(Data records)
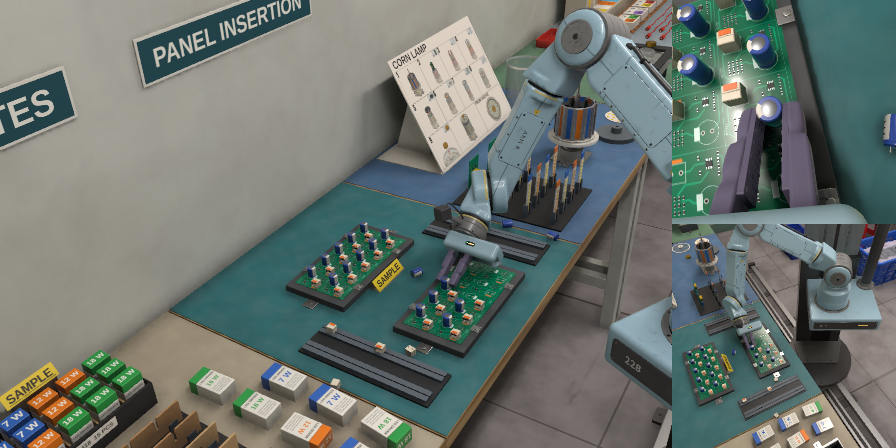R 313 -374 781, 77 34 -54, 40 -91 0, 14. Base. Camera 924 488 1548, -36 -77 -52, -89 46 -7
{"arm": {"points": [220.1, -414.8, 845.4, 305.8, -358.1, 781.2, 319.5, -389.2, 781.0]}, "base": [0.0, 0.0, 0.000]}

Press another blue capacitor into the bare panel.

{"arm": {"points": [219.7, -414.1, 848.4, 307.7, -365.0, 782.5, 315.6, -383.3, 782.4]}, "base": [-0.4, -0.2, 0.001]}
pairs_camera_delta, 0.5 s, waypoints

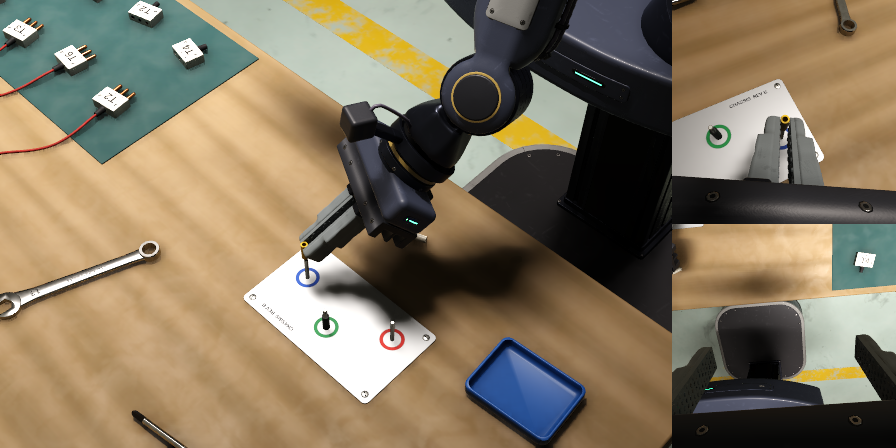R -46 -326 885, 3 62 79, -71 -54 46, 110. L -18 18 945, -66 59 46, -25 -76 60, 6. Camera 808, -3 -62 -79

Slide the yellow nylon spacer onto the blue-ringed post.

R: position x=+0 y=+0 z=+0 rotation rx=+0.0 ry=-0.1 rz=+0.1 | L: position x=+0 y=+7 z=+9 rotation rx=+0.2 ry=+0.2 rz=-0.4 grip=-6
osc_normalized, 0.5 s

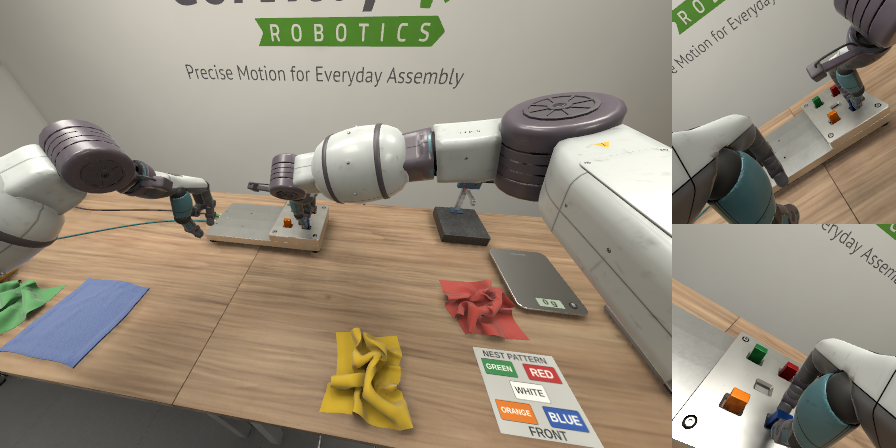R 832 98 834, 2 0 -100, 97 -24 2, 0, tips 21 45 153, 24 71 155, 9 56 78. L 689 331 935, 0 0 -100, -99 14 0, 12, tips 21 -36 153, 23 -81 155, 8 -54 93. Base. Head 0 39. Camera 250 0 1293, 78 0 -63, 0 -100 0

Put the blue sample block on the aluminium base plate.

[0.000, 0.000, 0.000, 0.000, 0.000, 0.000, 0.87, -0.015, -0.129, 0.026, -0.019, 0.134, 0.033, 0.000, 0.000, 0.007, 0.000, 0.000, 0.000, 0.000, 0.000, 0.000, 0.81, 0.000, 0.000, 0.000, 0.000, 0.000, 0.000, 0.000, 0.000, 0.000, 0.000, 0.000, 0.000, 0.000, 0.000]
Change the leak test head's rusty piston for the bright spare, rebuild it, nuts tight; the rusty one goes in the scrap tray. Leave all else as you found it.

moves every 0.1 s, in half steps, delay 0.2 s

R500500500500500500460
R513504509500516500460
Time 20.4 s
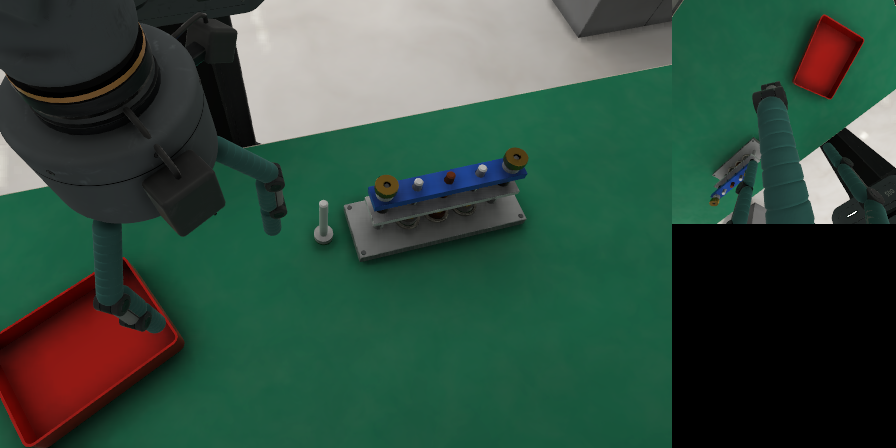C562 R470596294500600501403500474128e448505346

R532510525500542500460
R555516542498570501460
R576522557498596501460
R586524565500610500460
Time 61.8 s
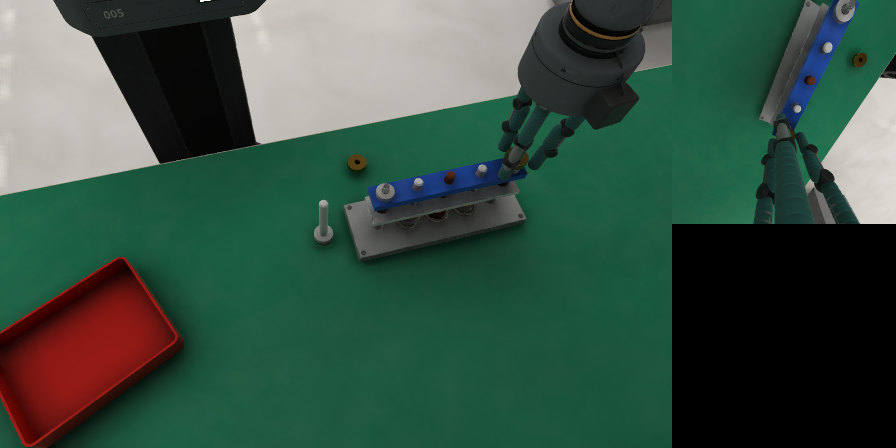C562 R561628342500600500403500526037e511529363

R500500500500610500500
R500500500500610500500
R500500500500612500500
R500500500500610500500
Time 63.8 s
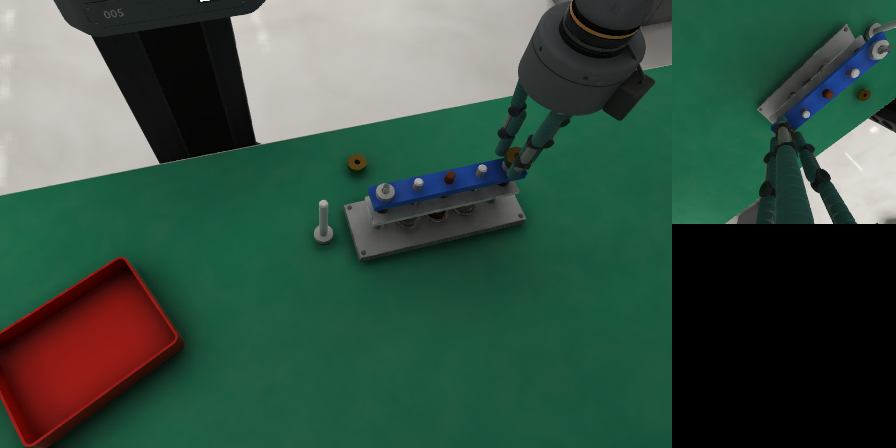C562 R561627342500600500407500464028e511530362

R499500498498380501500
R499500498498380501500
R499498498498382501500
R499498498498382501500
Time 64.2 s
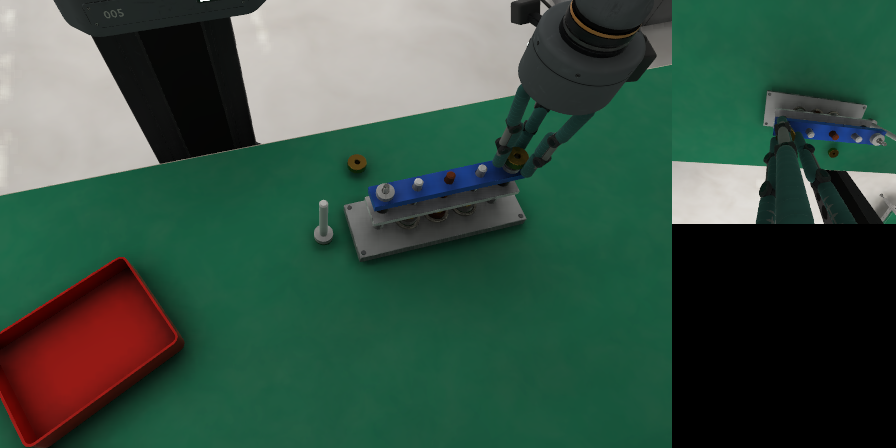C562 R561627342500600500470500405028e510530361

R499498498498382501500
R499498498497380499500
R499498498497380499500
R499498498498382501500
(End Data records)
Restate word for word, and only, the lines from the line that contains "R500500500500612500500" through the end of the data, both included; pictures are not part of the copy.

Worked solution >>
R500500500500612500500
R500500500500610500500
Time 63.8 s
C562 R561627342500600500407500464028e511530362

R499500498498380501500
R499500498498380501500
R499498498498382501500
R499498498498382501500
Time 64.2 s
C562 R561627342500600500470500405028e510530361

R499498498498382501500
R499498498497380499500
R499498498497380499500
R499498498498382501500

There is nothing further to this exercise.